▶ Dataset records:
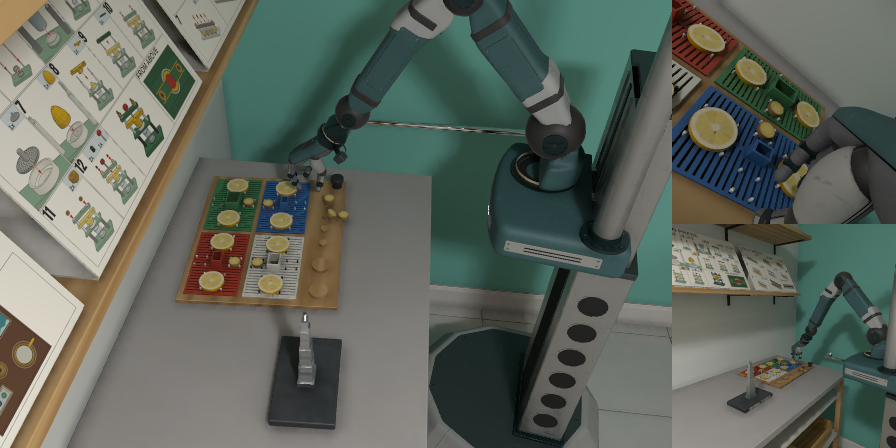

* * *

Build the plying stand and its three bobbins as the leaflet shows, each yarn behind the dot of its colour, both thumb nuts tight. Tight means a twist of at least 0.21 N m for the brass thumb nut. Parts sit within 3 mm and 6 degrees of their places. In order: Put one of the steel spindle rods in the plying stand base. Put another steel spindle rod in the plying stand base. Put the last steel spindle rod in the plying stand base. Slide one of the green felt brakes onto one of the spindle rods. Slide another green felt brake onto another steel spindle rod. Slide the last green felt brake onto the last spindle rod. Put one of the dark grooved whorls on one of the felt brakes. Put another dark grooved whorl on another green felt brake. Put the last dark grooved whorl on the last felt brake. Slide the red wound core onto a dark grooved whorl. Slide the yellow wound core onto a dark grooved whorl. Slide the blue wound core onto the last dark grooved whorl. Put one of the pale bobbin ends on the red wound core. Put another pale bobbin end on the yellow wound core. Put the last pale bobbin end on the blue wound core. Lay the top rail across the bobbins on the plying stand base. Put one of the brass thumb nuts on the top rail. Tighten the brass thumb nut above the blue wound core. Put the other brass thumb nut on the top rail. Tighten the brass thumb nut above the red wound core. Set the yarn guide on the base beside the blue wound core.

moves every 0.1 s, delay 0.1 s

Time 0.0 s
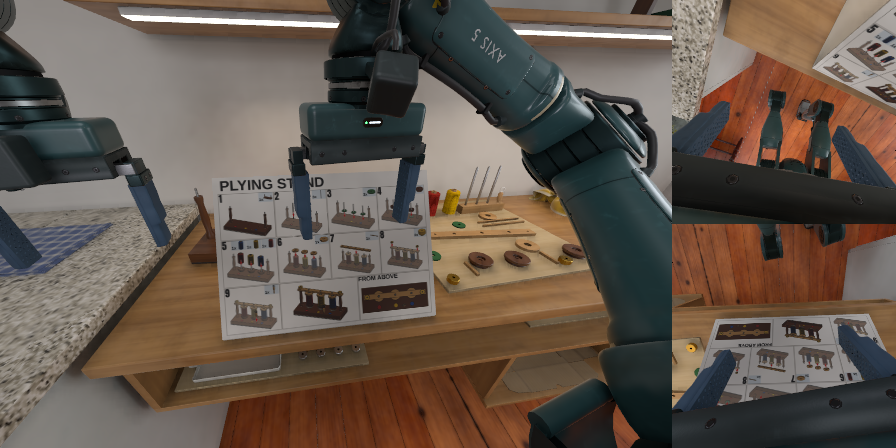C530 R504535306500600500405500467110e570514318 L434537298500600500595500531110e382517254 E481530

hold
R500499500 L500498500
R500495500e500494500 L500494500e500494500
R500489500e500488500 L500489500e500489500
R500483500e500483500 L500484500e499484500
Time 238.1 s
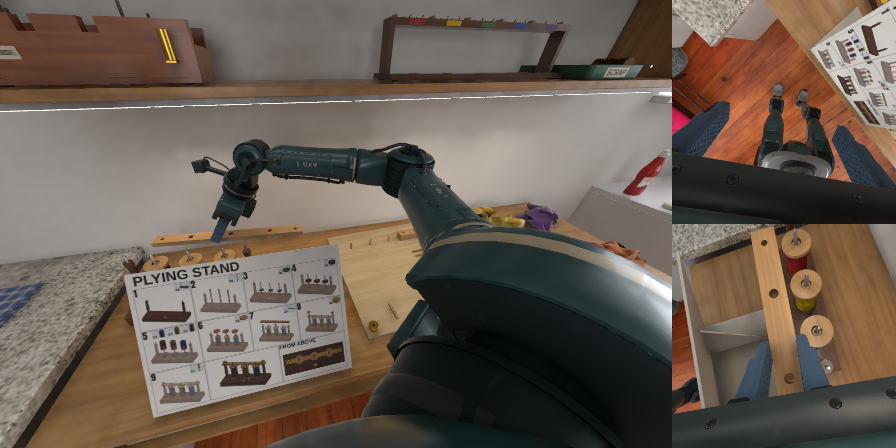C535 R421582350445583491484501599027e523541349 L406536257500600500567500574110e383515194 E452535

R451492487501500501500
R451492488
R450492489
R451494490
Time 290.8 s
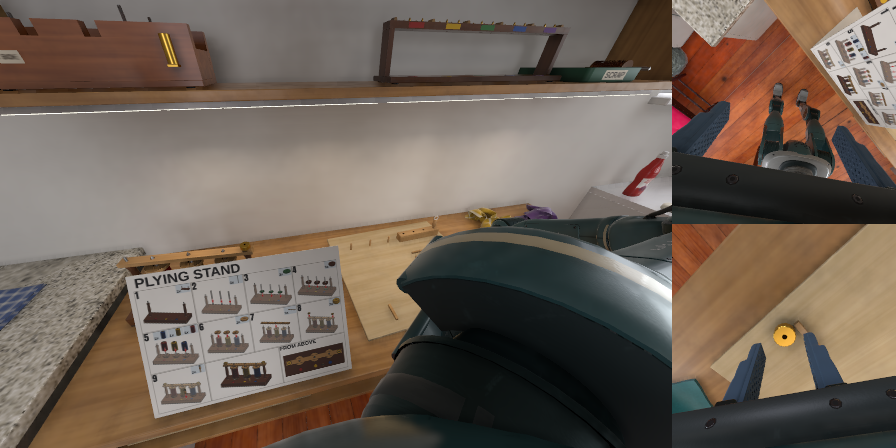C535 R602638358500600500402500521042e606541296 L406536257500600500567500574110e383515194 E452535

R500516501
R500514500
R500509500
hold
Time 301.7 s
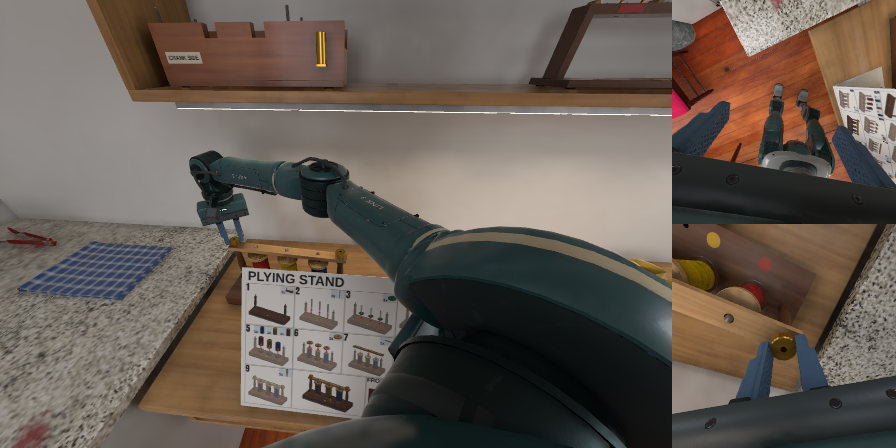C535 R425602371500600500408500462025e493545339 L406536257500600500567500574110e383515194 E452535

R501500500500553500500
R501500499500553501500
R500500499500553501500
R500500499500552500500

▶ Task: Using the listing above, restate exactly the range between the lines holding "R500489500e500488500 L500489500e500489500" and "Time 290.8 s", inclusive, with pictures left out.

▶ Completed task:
R500489500e500488500 L500489500e500489500
R500483500e500483500 L500484500e499484500
Time 238.1 s
C535 R421582350445583491484501599027e523541349 L406536257500600500567500574110e383515194 E452535

R451492487501500501500
R451492488
R450492489
R451494490
Time 290.8 s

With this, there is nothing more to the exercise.